Re: HP philosophy Message #4 Posted by Howard Owen on 30 Jan 2006, 10:55 p.m., in response to message #1 by Joe Edwards
The 41C documentation taught me how to program. I had seen an Apple ][ and a Commodore Pet, but I didn't know the first thing about BASIC. The excellent "Owner's Handbook and Programming Guide" was all I needed to break through from nearly complete ignorance into a fairly good grasp of how computers were programmed. (I actually didn't know what a good grounding it was until later, when assembly programming and FORTH on the Apple came easily to me.)

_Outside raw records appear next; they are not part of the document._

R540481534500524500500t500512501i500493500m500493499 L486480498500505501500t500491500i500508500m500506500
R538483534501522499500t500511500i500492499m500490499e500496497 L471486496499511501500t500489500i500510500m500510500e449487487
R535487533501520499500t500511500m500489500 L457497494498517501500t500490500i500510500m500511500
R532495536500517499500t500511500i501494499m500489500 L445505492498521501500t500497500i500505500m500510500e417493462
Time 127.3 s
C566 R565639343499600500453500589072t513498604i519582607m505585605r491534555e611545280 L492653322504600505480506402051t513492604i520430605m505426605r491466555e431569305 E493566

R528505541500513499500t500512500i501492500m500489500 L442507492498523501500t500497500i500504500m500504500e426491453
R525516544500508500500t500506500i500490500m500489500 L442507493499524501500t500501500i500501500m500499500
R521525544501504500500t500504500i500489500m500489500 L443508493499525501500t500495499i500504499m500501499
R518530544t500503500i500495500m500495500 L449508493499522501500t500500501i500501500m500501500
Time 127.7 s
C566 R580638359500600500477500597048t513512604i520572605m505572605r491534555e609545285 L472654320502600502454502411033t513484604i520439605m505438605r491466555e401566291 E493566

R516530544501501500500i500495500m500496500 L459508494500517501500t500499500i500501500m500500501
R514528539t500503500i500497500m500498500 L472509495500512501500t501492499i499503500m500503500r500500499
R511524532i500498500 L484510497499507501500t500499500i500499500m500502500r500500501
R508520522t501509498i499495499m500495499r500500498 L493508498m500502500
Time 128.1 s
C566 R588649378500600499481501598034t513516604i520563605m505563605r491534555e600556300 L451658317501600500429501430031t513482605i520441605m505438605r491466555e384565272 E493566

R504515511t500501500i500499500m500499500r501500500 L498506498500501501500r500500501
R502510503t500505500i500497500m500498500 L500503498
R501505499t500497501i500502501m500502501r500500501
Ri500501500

Documentation, or the lack of it, on the low-end machines notwithstanding, I don't fault HP for trying to produce good documentation for the RPL machines. The 28S manuals are pretty good. But the complexity of the machine had increased to the point where they couldn't give the same kind of general overview. The 48G saw the publication of the AUR, a fine piece of work. It even tries to reproduce that signature HP method of teaching programming through the use of examples. But the language is much, much harder, so the tutotial has to spend most of its time discussing the details rather than how they fit together.
That philosophy that Les says is lacking in the manuals is actually present in "HP-28 Insights" by William Wickes. It gives a designer's eye view of the machine. It's not particularly helpful in learning how to operate the machine, but it does give you an excellent idea of where the principle architect of RPL was coming from. But the HP-48 version of this work was two volumes, so you really ended up needing to read four volumes of not-so-easy prose to appreciate the attempt HP made to deliver documentation of a quality similar to the best of what had come before. And in my opinion, the attempt failed, precisely because the job was made so much harder by the explosion in complexity that RPL brought with it.
When I got my 41C, I spent at least six hours every day reading that manual and playing with the calculator. Inside a month, I had a pretty good grasp of what the basic machine was capable of. It's been seven months since I bought an HP-49g+. I haven't concentrated my time on it, or on the 48s I've bought, in the same way as for that first 41, but I've spent plenty of time nonetheless. I am nowhere close to knowing the whole machine the way I knew my first 41. That's not the documentation's fault, however. The new AUR for the 49G+ is built on the old 48 AUR, with lots of additions from the Metakernel manual and other places. There's a terrific little User's Guide by Dr. Gilberto Urroz that gives a methematical introduction to the operation of the machine, and a larger User's manual in PDF form that fleshes the guide out nicely. The documentation is well organized and comprehensive. But the machine is just too darn complicated to grasp in a short time. I keep learning new stuff the longer I play with the 49g+. This is a great delight for me, since I'm doing this as a hobby, i.e. for recreation. But I can certainly see why TI won the educational market with its simpler machines. HP probably got a lock on the mathematics and computer science geek market, but gave up the rest with these powerful, but difficult machines. I'm just glad I'm in the target demographic. 8)
Regards,
Howard
P.S. Don't worry about being born "too late." You get to partake of the best of the past and the present. And you have a longer time to try to influence the future. Good luck!